Étude sur les incidences juridiques de l’utilisation de l’infonuagique par le gouvernement du Québec

Résumé

Selon le NIST, l’infonuagique (ou informatique en nuage) est un modèle d’accès au réseau habilitant, pratique et sur demande comprenant un bassin partagé de ressources informatiques configurables qui peut rapidement être activé et désactivé en réduisant au minimum les efforts de gestion ou les contacts avec le prestataire de services. L’infonuagique présente cinq grandes caractéristiques (le libre-service sur demande, l’accès global au réseau, un bassin de ressources, la souplesse rapide et les services mesurés) et peut être envisagé selon différents modèles de déploiement (privé interne, privé externe, public, communautaire et hybride) et de service (logiciels sous forme de service, plateforme sous forme de service, infrastructure sous forme de service, etc.) possédant chacun leurs avantages et leurs inconvénients. Du point de vue juridique, le fait, pour un organisme ou ministère de déposer ou faire circuler des renseignements dans le nuage, même s’ils sont confidentiels, n’est interdit par aucun texte de loi. D’ailleurs, plusieurs juridictions ailleurs au Canada et à travers le monde ont choisi de profiter des avantages offerts par l’informatique en nuage. Toutefois, si la technologie elle-même n’est pas proscrite, certains des modèles d’affaires proposés par les prestataires de services infonuagiques ne concordent pas avec les obligations imposées aux organismes publics quant à la protection de l’intégrité, de la disponibilité et de la confidentialité des informations personnelles et autrement confidentielles qu’ils détiennent.

En effet, les risques associés au recours à l’infonuagique seront d’abord et avant tout fonction du type de données contenues dans ou accessibles via les documents technologiques hébergés dans le nuage ou circulant par le biais de celui-ci.
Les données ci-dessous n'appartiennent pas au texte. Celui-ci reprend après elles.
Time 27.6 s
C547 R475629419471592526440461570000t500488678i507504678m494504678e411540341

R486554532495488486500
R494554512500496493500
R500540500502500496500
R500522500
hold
Ainsi, si tous les documents hébergés ont un caractère public, la mise en place de mesures de sécurité visant à en empêcher l’interception ou la consultation par un tiers deviendra moins pertinente. Ce ne sera donc que lorsqu’un renseignement se doit d’être protégé en vertu d’un texte de loi ou d’obligations contractuelles que son hébergement dans le nuage deviendra source de soucis.

Or, tant la Loi sur l’accès aux documents des organismes publics et sur la protection des renseignements personnels que la Loi concernant le cadre juridique des technologies de l’information viennent baliser les possibilités offertes par l’infonuagique, notamment en interdisant d’héberger des renseignements personnels ou autrement confidentiels dans un nuage dont les serveurs résideraient à l’extérieur du Québec ou seraient sous le contrôle d’une entreprise étrangère. La Loi sur l’accès permet toutefois de passer outre cette interdiction lorsque les lois applicables au territoire hôte offrent une protection équivalente au cadre juridique québécois. Cette exception permettrait donc, vu l’équivalence présumée des lois en vigueur sur ces territoires, d’héberger des renseignements confidentiels dans un nuage canadien, voire même possiblement européen. Toutefois, l’hébergement de données confidentielles dans un nuage états-unien soulève de nombreuses controverses vu les droits accordés aux autorités américaines par le USA PATRIOT Act et, de ce fait, ne semble pas possible à la lumière des textes de loi précités. Ceci étant, même s’il semble impossible de concilier la lettre de la Loi sur l’accès et le recours à un nuage international, l’esprit de la loi serait protégé si les organismes publics procédaient au chiffrement des données avant de les verser dans le nuage ou de les faire circuler par le biais de celui-ci. Si cette solution ne résiste pas à une analyse textuelle de la Loi sur l’accès, elle s’avère toutefois plus réaliste vu la mondialisation des marchés et, surtout, les engagements pris par le Québec envers ses partenaires commerciaux internationaux.

Ce contenu a été mis à jour le 30 septembre 2014 à 14 h 10 min.